I recently gave my students, in the course Digital History (U of T), an online quiz that includes ten multiple-choice questions. One of the questions is about a video game titled Tag Attack, which was submitted by Antonio to the British Library Labs Crowdsourcing Game Jam. This project took place in 2015 utilizing gaming and crowdsourcing to add information to the 19th-century image collection of the British Library.
In Tag Attack, a fox moves from the right to the left side of the screen carrying an image from the library’s collection. The player’s task is to classify the image into one of four given categories before the fox gets to the edge of the screen. The fox’s speed challenges the player to tag the images quickly; this, in turn, excites the player and ensures efficient classification of the images for the library. It’s not clear, however, how the library ensures that the classification is correct. To do so, they need to have the information they seek to gain through the games.

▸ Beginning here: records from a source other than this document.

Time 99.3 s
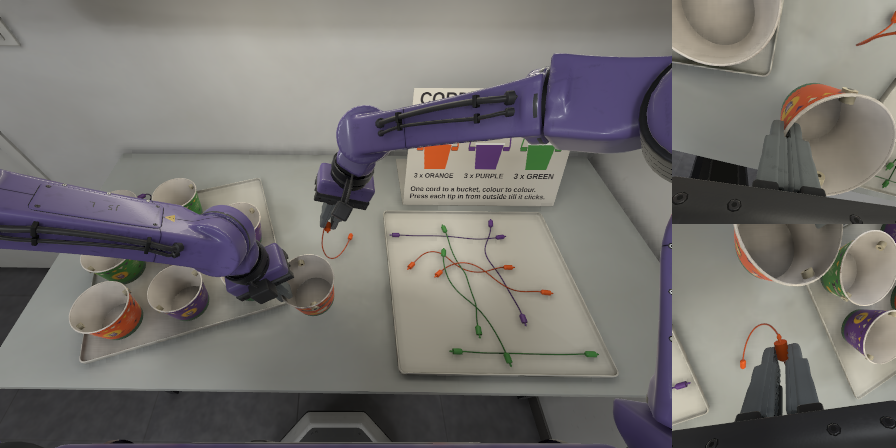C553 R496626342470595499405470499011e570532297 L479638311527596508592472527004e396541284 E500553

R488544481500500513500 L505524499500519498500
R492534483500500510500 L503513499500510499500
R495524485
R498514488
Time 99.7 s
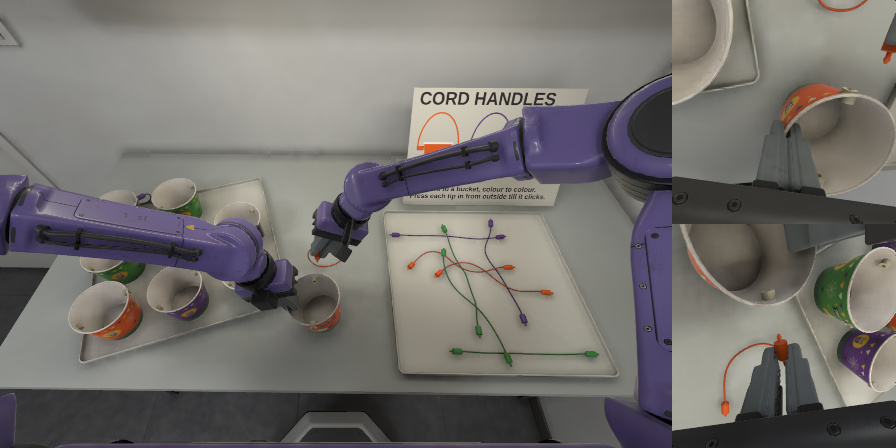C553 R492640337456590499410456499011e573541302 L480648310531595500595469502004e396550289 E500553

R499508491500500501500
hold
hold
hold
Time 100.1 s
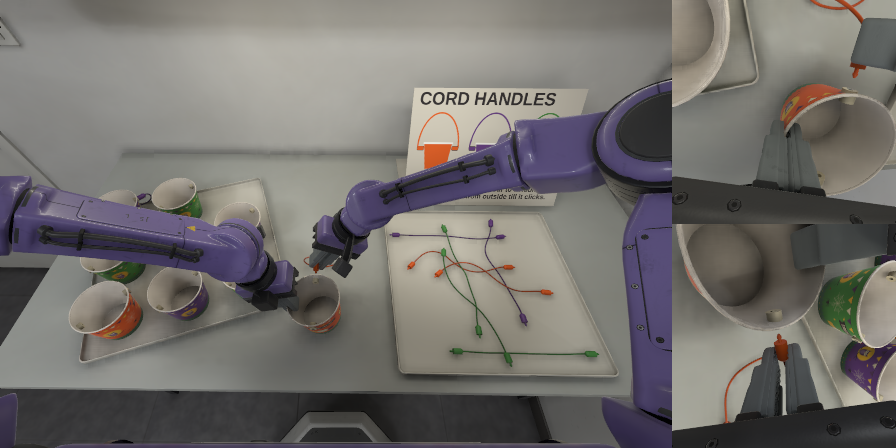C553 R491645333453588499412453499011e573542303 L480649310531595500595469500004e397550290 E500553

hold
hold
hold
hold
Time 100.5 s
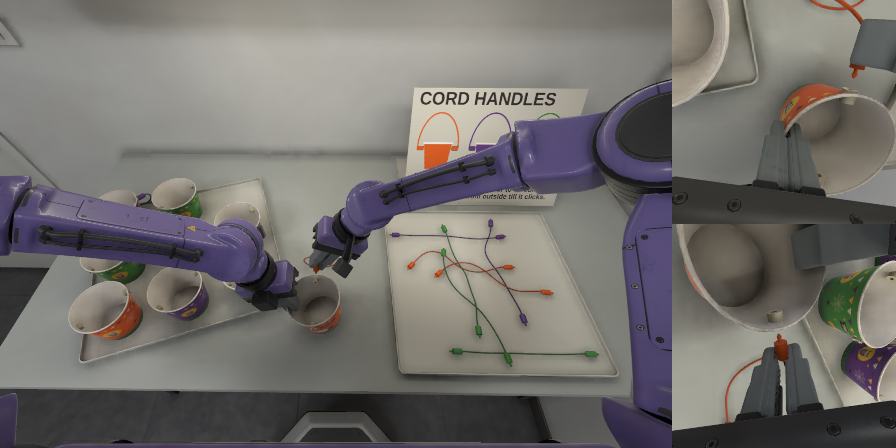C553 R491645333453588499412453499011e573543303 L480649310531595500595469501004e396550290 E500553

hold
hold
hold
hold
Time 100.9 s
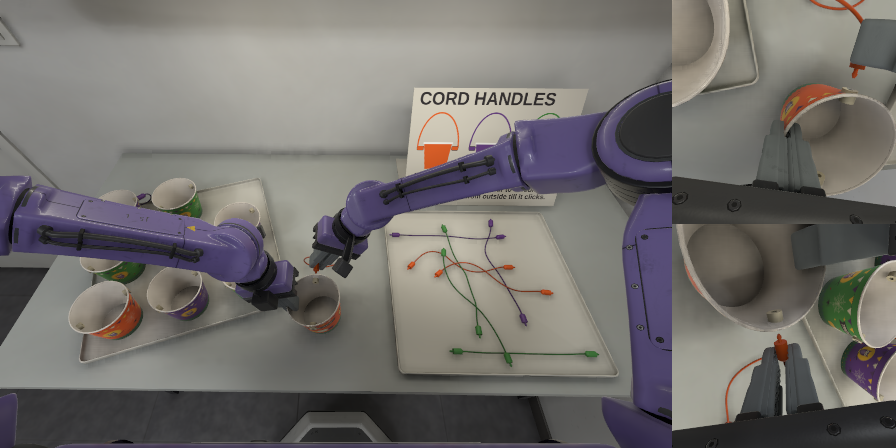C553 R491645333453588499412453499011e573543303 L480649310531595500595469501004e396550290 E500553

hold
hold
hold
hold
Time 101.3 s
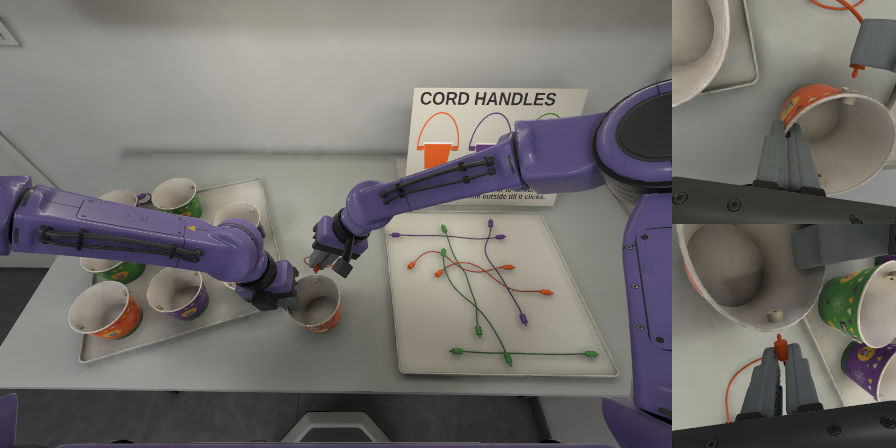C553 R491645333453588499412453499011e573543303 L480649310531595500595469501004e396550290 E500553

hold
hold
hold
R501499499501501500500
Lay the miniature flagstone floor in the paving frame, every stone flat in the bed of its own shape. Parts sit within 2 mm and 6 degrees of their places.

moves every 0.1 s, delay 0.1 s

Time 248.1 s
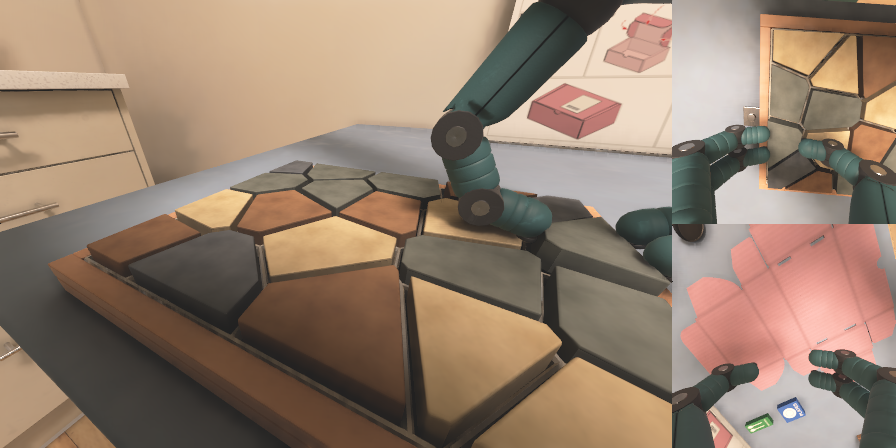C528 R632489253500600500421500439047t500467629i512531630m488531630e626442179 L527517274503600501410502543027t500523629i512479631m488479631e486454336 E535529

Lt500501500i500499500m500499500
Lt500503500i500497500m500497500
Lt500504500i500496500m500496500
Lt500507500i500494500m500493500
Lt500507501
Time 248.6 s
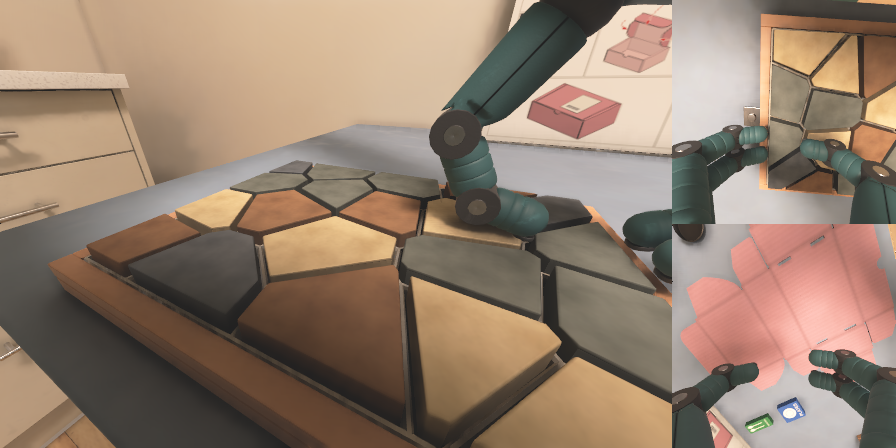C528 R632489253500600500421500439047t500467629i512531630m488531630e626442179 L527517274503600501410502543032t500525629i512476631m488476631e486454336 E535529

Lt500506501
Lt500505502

I became familiar with the project through watching an interview with Adam Crymble, who initiated it and is currently a professor of Digital Humanities at University College London. The project, according to Crymble, intends to distribute such games in public spaces on 1980‘s style arcade machines attempting to engage people through physical objects rather than websites. He argues that the fact that websites are available for everybody reduces the chances that people will look for a specific website. On the other hand, “stumbling across” an interactive object like an arcade machine in public places, may better attract individuals to engage with the game.
The multiple-choice question in the quiz asks the students to select an answer that describes the task in Tag Attack accurately. By doing so, it resembles the task in the game as both challenging the participants with the need to decide about an image in a limited time. In the quiz, however, the right answer is known before the students take the quiz. Interestingly, the rate of success in answering this question was the lowest among all ten questions, indicating that only slightly more than half of the students knew the right answer.
In my opinion, this question is not more complex or challenging than any other question in the quiz, therefore, the low rate of answering it correctly, requires thinking. First, it was the only visual question in the quiz. All the other questions were articulated verbally, focusing on insights and concepts from three texts we read and from the interview with Crymble. Perhaps, the use of visual material in a multi-choice assessment is not common and thus required the students to approach the question confidently without having substantive experience with this kind of question.
Second, 24% of the students chose the fourth answer suggesting that the players in the game have to make their decision before “The fox disappears with the image.” This possible answer doesn’t make sense to me. In fact, I regarded it as one of the answers, I included in the quiz, which deliberately makes no sense. Considering a rationale of a game, an action within a timeframe (until the fox disappears) without a spatial scope (the space the fox acts in), makes the elements in the game arbitrary and thus meaningless. Moreover, since the game’s objective is to yield useful information about the images from the players for the library, there is an obvious interest to build a game that is easy to understand, rewarding, and enjoyable.
Why did 15 students choose the disappearance of the fox as the moment until which the players have to tag the image? Why did that disappearance make more sense to them than the right answer or the other two? I’m wondering whether the students subconsciously held an image of the quiz “disappearing” before they managed to answer the question. As mentioned above, the question resembles the game as it asks the participants to choose one out of four alternatives in a limited time. The similarity between the content of the question, on the one hand, and its structure and conditions, on the other, suggests that formalistic aspects influence students’ ability to succeed. If so, we should consider these aspects as part of the content.